I received the first two data samples from two different fan sites, both containing twenty entries of anime with several properties for me to check; those properties were, for example, the Japanese and English titles of the anime, the producing studio’s name in Japanese and English, the release date of the first episode, and the overall episode count or the completeness of a series. The properties in the samples depended on the usage of properties by the fan communities the data came from, and my task was to check if the entries were correct or if they contained some errors. To prove something, I had to find a source of ground truth for it, which would occasionally prove to be some kind of a challenge. Of course, the anime on DVD would actually be the best source of ground truth, but since the resources for this simply didn’t exist, I relied on other sources. A valid source of ground truth would, for example, be the opening or ending sequence of an anime, preferably found on YouTube or a legal streaming source like Netflix or Crunchyroll. An image of the DVD-case of an anime would also be a usable source for ground truth.
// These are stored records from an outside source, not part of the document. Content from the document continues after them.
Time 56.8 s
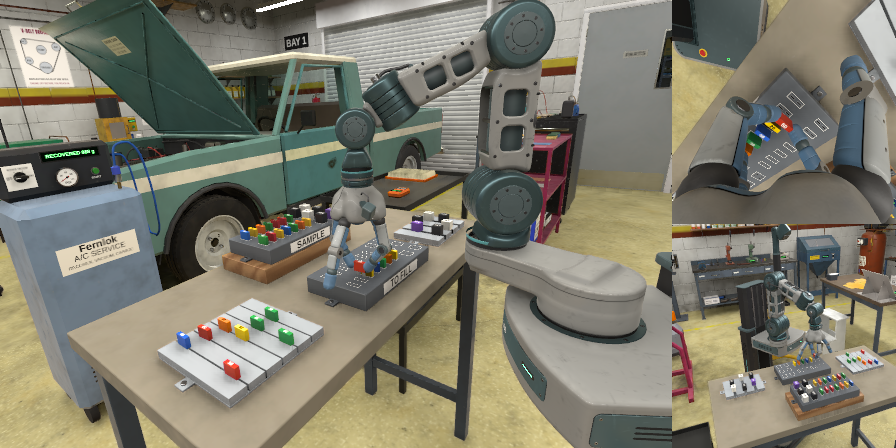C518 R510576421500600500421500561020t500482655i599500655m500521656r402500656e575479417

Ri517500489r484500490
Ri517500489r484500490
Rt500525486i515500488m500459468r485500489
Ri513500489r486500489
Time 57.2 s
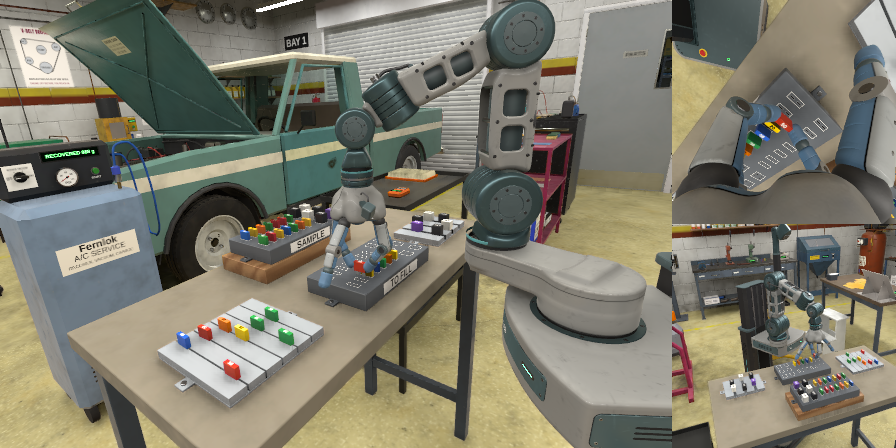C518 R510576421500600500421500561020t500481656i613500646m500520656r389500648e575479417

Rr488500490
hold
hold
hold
I worked with the data in an excel sheet, marking the correctness of the respective properties accordingly and adding screenshots and links to my sources of ground truth.
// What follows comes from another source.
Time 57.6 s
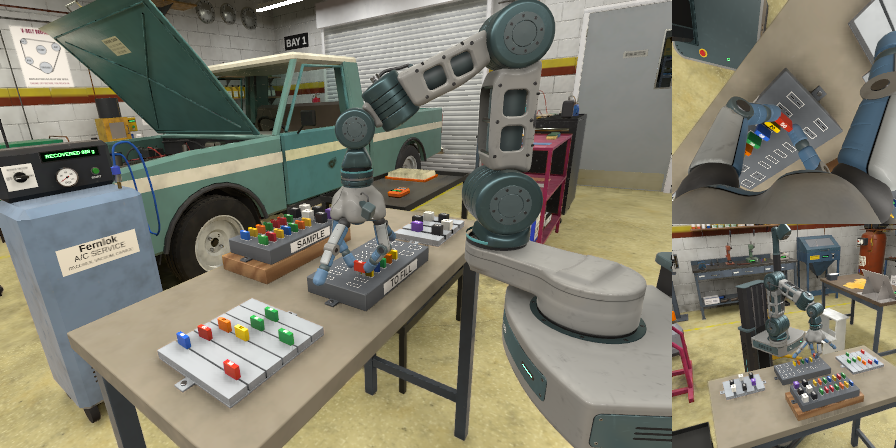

I encountered a noticeable difference in finding ground truth for the different properties. Finding proof for the Japanese or English anime titles almost never posed a problem; they usually could be found in the opening sequences or on DVD-cases. The year of first release could also be usually seen in the opening or ending sequences. The exact date was however sometimes quite difficult to proof. While I tried to use the Japanese Amazon Prime at first, it proved to be not reliable enough. Most of the time I could only return to the Media Arts Database to find proof for an exact date of release.
The names of the producing studios could usually be found easily inside the opening and ending sequence of the respective anime; however I sometimes encountered the problem that the studio didn’t write its own name in katakana, like provided by the fan-based data. While I usually could validate that it was indeed the correct studio, the spelling couldn’t be found in any official source for ground truth. I always marked those occurrences as “correct but strange” and left it open for further decisions.
A complicated property was the completeness of an anime. Whether or not this is a usable or provable property remains to be discussed.
After having checked those first two data samples, I can state that there was a lot of correct data, but also errors of different types. How to deal with them is also currently a point of discussion. The next samples from new sources will surely bring even more new experiences and insights.
In a previous post, we discussed the creation of a Linked Data ontology that can be used to describe existing fan-created data that the JVMG is working with. For the ontology to work correctly, the data itself must also be converted into a Linked Data format, and so in this post we’ll be discussing the transformation of data, as it’s received from providers, into RDF.
To summarize, our workflow involves using python and the RDFLib library inside a set of Jupyter notebooks to transform and export the data from all of the data provider partners. Data ingestion is also sometimes done using Python and Jupyter notebooks, but here we’ll just focus on the data transformation.
One of the primary functions of the JVMG project is to enable researchers to work with existing data in ways that are not readily enabled by the data providers themselves. One way in which we are attempting to facilitate this flexible data work is through the use of Linked Data. As we are working with a diverse set of data providers, the ways in which they create, store, and serve data are similarly diverse. Some of these providers are MediaWiki pages, with data being available as JSON through the use of an API, while others are closer to searchable databases, with data existing as SQL and being offered in large data dumps.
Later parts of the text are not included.